Я понятия не имел. Как-то старался вообще не думать о завтрашнем дне.
— А что бы вы сделали на моем месте? — растерянно спросил я друзей.
— На твоем месте я перешла бы к действиям. Ты спрашиваешь у мсье Гилеля, можно ли тебе поработать во вторник утром… Или пишешь еще письмо… Ну, даже не знаю. Хватит уже изображать школьника, дрожащего от холода в кустах возле подъезда любимой! Смешно даже!
Я взглянул на Жоша и по его лицу понял, что на этот раз он полностью согласен с Хлоей.
Ответ Рафаэля Скали полностью подтвердил мои опасения. Нежно и тактично он попытался обезопаситься от моего подросткового обожания и как-то урезонить с помощью первых пришедших на ум аргументов.
Все последующие дни я продолжала читать, не заботясь о ежедневной норме в двадцать страниц. Этот роман не заслуживал того, чтобы его слова оставались в памяти. Нет, вполне приятная книга, как множество других, ни лучше ни хуже. Я пыталась между строчек увидеть душу автора, душу того, которого я успела открыть для себя. Она иногда проглядывала в строении фразы, в каком-то обороте или описании, и тотчас же терялась в заурядности сюжета и персонажей.
Серена слушала — и тоже без энтузиазма.
Закончив, я спросила ее:
— Разочарована, да?
Она кивнула.
— Вроде бы так часто бывает со вторым романом.
Я вдруг вспомнила о предостережении молодого продавца. И о том, что мне сказал сам автор: он уже не тот человек, что написал первый текст, он, очевидно, уже потерял себя в тот момент, когда начал писать вторую книгу. Однако мне не верилось, что человек может настолько измениться.
— Автору самому не нравится его роман. — Вот так, аккуратно, я решила начать свое признание.
Я ждала, что она удивится, но она стоически молчала, ожидая, когда я начну свой рассказ. И я выложила ей все. Уже несколько дней прошло с момента нашей переписки с Рафаэлем Скали, и я чувствовала в себе больше сил. Я тогда пересказала ей разговор с книготорговцем, содержание всех писем, пожаловалась, как ненавижу себя за то, что предположила, будто могу его заинтересовать.

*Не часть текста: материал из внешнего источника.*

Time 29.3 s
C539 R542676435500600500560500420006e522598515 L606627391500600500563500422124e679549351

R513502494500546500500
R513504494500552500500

Она аккуратно выслушала меня, потом показала мне на свой компьютер. Я включила его, вложила стилус в руку Серены и увидела, как она тихо и старательно выводит на экране:
Никогда не бойся выказывать свои чувства.
Каждый раз, как я это делаю, я попадаю впросак.
— В том письме Рафаэлю Скали я хотела быть искренней, а в конечном итоге выставила себя на посмешище.
Искренность — один из путей, ведущих к любви.
На ее губах мелькнула лукавая улыбка, и она обессиленно уронила стилус.
— Ладно, хватит нам болтать. Ты уже устала. — Я взяла ее за руку. — Ты тоже никогда не отчаивайся, Серена.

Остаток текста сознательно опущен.